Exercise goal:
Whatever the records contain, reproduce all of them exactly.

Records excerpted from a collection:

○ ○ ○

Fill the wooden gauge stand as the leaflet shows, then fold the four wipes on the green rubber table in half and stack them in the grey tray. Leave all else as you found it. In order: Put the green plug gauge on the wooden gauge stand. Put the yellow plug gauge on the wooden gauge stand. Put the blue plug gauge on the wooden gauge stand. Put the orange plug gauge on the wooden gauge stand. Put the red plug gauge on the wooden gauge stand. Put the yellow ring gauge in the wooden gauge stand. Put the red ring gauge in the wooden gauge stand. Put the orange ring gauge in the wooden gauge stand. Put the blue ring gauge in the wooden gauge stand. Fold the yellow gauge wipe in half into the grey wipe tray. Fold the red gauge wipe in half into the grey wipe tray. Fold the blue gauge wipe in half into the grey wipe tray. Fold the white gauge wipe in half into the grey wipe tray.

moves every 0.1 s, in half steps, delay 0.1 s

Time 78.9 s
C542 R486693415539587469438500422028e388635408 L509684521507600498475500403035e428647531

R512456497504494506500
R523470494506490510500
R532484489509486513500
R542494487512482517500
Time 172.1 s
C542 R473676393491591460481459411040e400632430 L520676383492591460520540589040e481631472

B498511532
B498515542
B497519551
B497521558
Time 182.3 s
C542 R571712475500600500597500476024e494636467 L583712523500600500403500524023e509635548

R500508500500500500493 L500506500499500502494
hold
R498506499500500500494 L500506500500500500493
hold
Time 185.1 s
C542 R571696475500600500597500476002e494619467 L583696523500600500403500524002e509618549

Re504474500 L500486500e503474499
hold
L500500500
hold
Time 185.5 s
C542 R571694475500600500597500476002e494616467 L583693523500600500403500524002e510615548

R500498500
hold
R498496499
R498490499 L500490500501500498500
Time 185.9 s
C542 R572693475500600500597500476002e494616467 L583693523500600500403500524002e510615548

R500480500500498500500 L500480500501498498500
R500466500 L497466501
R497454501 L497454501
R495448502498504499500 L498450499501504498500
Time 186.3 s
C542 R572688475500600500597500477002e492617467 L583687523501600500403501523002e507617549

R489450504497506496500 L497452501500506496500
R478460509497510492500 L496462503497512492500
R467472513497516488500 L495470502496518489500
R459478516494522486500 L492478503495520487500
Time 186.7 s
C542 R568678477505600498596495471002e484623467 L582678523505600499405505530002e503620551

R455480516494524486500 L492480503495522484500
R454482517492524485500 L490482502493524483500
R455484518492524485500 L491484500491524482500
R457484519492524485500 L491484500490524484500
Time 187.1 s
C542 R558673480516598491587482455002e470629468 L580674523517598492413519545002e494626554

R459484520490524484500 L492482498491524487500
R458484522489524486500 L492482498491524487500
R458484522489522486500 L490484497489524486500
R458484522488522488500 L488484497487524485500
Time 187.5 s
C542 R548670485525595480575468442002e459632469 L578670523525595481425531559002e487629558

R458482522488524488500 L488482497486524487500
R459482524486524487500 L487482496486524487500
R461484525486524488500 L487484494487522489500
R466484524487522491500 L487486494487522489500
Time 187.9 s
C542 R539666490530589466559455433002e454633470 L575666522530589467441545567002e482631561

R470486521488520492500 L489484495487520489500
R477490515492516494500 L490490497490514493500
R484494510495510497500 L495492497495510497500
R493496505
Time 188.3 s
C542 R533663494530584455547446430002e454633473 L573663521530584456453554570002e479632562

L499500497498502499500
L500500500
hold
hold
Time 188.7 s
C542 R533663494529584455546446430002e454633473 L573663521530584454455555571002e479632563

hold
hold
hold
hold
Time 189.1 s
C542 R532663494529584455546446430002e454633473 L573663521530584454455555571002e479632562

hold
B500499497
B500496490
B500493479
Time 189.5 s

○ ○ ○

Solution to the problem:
Fill the wooden gauge stand as the leaflet shows, then fold the four wipes on the green rubber table in half and stack them in the grey tray. Leave all else as you found it. In order: Put the green plug gauge on the wooden gauge stand. Put the yellow plug gauge on the wooden gauge stand. Put the blue plug gauge on the wooden gauge stand. Put the orange plug gauge on the wooden gauge stand. Put the red plug gauge on the wooden gauge stand. Put the yellow ring gauge in the wooden gauge stand. Put the red ring gauge in the wooden gauge stand. Put the orange ring gauge in the wooden gauge stand. Put the blue ring gauge in the wooden gauge stand. Fold the yellow gauge wipe in half into the grey wipe tray. Fold the red gauge wipe in half into the grey wipe tray. Fold the blue gauge wipe in half into the grey wipe tray. Fold the white gauge wipe in half into the grey wipe tray.

moves every 0.1 s, in half steps, delay 0.1 s

Time 78.9 s
C542 R486693415539587469438500422028e388635408 L509684521507600498475500403035e428647531

R512456497504494506500
R523470494506490510500
R532484489509486513500
R542494487512482517500
Time 172.1 s
C542 R473676393491591460481459411040e400632430 L520676383492591460520540589040e481631472

B498511532
B498515542
B497519551
B497521558
Time 182.3 s
C542 R571712475500600500597500476024e494636467 L583712523500600500403500524023e509635548

R500508500500500500493 L500506500499500502494
hold
R498506499500500500494 L500506500500500500493
hold
Time 185.1 s
C542 R571696475500600500597500476002e494619467 L583696523500600500403500524002e509618549

Re504474500 L500486500e503474499
hold
L500500500
hold
Time 185.5 s
C542 R571694475500600500597500476002e494616467 L583693523500600500403500524002e510615548

R500498500
hold
R498496499
R498490499 L500490500501500498500
Time 185.9 s
C542 R572693475500600500597500476002e494616467 L583693523500600500403500524002e510615548

R500480500500498500500 L500480500501498498500
R500466500 L497466501
R497454501 L497454501
R495448502498504499500 L498450499501504498500
Time 186.3 s
C542 R572688475500600500597500477002e492617467 L583687523501600500403501523002e507617549

R489450504497506496500 L497452501500506496500
R478460509497510492500 L496462503497512492500
R467472513497516488500 L495470502496518489500
R459478516494522486500 L492478503495520487500
Time 186.7 s
C542 R568678477505600498596495471002e484623467 L582678523505600499405505530002e503620551

R455480516494524486500 L492480503495522484500
R454482517492524485500 L490482502493524483500
R455484518492524485500 L491484500491524482500
R457484519492524485500 L491484500490524484500
Time 187.1 s
C542 R558673480516598491587482455002e470629468 L580674523517598492413519545002e494626554

R459484520490524484500 L492482498491524487500
R458484522489524486500 L492482498491524487500
R458484522489522486500 L490484497489524486500
R458484522488522488500 L488484497487524485500
Time 187.5 s
C542 R548670485525595480575468442002e459632469 L578670523525595481425531559002e487629558

R458482522488524488500 L488482497486524487500
R459482524486524487500 L487482496486524487500
R461484525486524488500 L487484494487522489500
R466484524487522491500 L487486494487522489500
Time 187.9 s
C542 R539666490530589466559455433002e454633470 L575666522530589467441545567002e482631561

R470486521488520492500 L489484495487520489500
R477490515492516494500 L490490497490514493500
R484494510495510497500 L495492497495510497500
R493496505
Time 188.3 s
C542 R533663494530584455547446430002e454633473 L573663521530584456453554570002e479632562

L499500497498502499500
L500500500
hold
hold
Time 188.7 s
C542 R533663494529584455546446430002e454633473 L573663521530584454455555571002e479632563

hold
hold
hold
hold
Time 189.1 s
C542 R532663494529584455546446430002e454633473 L573663521530584454455555571002e479632562

hold
B500499497
B500496490
B500493479
Time 189.5 s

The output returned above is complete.